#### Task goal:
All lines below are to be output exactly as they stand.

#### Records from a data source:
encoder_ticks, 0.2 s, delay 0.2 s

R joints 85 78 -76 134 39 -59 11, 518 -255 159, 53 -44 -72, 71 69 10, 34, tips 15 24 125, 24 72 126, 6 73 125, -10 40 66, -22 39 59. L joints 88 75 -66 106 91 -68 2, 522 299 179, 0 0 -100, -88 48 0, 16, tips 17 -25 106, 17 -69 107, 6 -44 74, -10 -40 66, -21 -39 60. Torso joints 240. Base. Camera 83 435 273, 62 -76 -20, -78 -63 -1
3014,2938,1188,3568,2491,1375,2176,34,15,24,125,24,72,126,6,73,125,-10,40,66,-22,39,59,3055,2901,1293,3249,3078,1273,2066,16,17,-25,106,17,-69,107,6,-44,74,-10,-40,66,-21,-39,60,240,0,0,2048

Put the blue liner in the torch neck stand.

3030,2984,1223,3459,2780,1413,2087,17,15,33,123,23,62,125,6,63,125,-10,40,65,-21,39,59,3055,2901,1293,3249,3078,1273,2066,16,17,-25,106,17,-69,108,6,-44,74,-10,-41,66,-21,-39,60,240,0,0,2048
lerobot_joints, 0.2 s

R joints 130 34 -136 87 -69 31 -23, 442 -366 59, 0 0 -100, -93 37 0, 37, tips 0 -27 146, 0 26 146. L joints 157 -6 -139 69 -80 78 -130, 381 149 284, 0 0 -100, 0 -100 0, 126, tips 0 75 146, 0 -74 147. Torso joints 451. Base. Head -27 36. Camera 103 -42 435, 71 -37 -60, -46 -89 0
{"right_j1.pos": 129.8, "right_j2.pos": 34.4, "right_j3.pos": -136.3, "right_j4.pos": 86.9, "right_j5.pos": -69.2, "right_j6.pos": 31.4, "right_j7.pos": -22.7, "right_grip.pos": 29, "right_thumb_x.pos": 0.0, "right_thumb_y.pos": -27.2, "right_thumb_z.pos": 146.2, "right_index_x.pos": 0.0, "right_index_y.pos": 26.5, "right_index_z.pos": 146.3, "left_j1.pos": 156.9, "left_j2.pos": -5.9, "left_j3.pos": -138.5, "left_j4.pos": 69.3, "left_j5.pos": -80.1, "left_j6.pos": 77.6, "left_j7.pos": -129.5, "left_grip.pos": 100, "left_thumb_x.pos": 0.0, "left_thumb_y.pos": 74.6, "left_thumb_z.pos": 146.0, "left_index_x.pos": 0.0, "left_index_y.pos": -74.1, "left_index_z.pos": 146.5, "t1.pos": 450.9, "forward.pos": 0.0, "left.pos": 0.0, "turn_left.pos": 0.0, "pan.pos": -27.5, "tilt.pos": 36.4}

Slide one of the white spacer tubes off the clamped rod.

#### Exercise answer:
encoder_ticks, 0.2 s, delay 0.2 s

R joints 85 78 -76 134 39 -59 11, 518 -255 159, 53 -44 -72, 71 69 10, 34, tips 15 24 125, 24 72 126, 6 73 125, -10 40 66, -22 39 59. L joints 88 75 -66 106 91 -68 2, 522 299 179, 0 0 -100, -88 48 0, 16, tips 17 -25 106, 17 -69 107, 6 -44 74, -10 -40 66, -21 -39 60. Torso joints 240. Base. Camera 83 435 273, 62 -76 -20, -78 -63 -1
3014,2938,1188,3568,2491,1375,2176,34,15,24,125,24,72,126,6,73,125,-10,40,66,-22,39,59,3055,2901,1293,3249,3078,1273,2066,16,17,-25,106,17,-69,107,6,-44,74,-10,-40,66,-21,-39,60,240,0,0,2048

Put the blue liner in the torch neck stand.

3030,2984,1223,3459,2780,1413,2087,17,15,33,123,23,62,125,6,63,125,-10,40,65,-21,39,59,3055,2901,1293,3249,3078,1273,2066,16,17,-25,106,17,-69,108,6,-44,74,-10,-41,66,-21,-39,60,240,0,0,2048
lerobot_joints, 0.2 s

R joints 130 34 -136 87 -69 31 -23, 442 -366 59, 0 0 -100, -93 37 0, 37, tips 0 -27 146, 0 26 146. L joints 157 -6 -139 69 -80 78 -130, 381 149 284, 0 0 -100, 0 -100 0, 126, tips 0 75 146, 0 -74 147. Torso joints 451. Base. Head -27 36. Camera 103 -42 435, 71 -37 -60, -46 -89 0
{"right_j1.pos": 129.8, "right_j2.pos": 34.4, "right_j3.pos": -136.3, "right_j4.pos": 86.9, "right_j5.pos": -69.2, "right_j6.pos": 31.4, "right_j7.pos": -22.7, "right_grip.pos": 29, "right_thumb_x.pos": 0.0, "right_thumb_y.pos": -27.2, "right_thumb_z.pos": 146.2, "right_index_x.pos": 0.0, "right_index_y.pos": 26.5, "right_index_z.pos": 146.3, "left_j1.pos": 156.9, "left_j2.pos": -5.9, "left_j3.pos": -138.5, "left_j4.pos": 69.3, "left_j5.pos": -80.1, "left_j6.pos": 77.6, "left_j7.pos": -129.5, "left_grip.pos": 100, "left_thumb_x.pos": 0.0, "left_thumb_y.pos": 74.6, "left_thumb_z.pos": 146.0, "left_index_x.pos": 0.0, "left_index_y.pos": -74.1, "left_index_z.pos": 146.5, "t1.pos": 450.9, "forward.pos": 0.0, "left.pos": 0.0, "turn_left.pos": 0.0, "pan.pos": -27.5, "tilt.pos": 36.4}

Slide one of the white spacer tubes off the clamped rod.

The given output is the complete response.